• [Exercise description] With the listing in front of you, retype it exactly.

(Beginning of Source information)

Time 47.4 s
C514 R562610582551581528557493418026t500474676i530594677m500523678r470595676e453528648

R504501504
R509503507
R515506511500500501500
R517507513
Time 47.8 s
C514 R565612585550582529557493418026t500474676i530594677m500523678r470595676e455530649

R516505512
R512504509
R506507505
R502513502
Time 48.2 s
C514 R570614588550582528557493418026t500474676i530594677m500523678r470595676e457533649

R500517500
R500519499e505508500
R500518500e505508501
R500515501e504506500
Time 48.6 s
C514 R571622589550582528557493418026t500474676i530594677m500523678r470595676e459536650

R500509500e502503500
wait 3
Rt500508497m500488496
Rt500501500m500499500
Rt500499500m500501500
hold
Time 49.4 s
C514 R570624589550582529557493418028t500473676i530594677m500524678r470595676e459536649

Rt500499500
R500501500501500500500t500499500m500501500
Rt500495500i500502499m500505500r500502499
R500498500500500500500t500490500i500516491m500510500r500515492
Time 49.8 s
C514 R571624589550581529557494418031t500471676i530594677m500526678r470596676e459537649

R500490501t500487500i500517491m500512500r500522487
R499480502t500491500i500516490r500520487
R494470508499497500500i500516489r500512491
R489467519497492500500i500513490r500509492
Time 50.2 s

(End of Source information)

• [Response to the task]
Time 47.4 s
C514 R562610582551581528557493418026t500474676i530594677m500523678r470595676e453528648

R504501504
R509503507
R515506511500500501500
R517507513
Time 47.8 s
C514 R565612585550582529557493418026t500474676i530594677m500523678r470595676e455530649

R516505512
R512504509
R506507505
R502513502
Time 48.2 s
C514 R570614588550582528557493418026t500474676i530594677m500523678r470595676e457533649

R500517500
R500519499e505508500
R500518500e505508501
R500515501e504506500
Time 48.6 s
C514 R571622589550582528557493418026t500474676i530594677m500523678r470595676e459536650

R500509500e502503500
wait 3
Rt500508497m500488496
Rt500501500m500499500
Rt500499500m500501500
hold
Time 49.4 s
C514 R570624589550582529557493418028t500473676i530594677m500524678r470595676e459536649

Rt500499500
R500501500501500500500t500499500m500501500
Rt500495500i500502499m500505500r500502499
R500498500500500500500t500490500i500516491m500510500r500515492
Time 49.8 s
C514 R571624589550581529557494418031t500471676i530594677m500526678r470596676e459537649

R500490501t500487500i500517491m500512500r500522487
R499480502t500491500i500516490r500520487
R494470508499497500500i500516489r500512491
R489467519497492500500i500513490r500509492
Time 50.2 s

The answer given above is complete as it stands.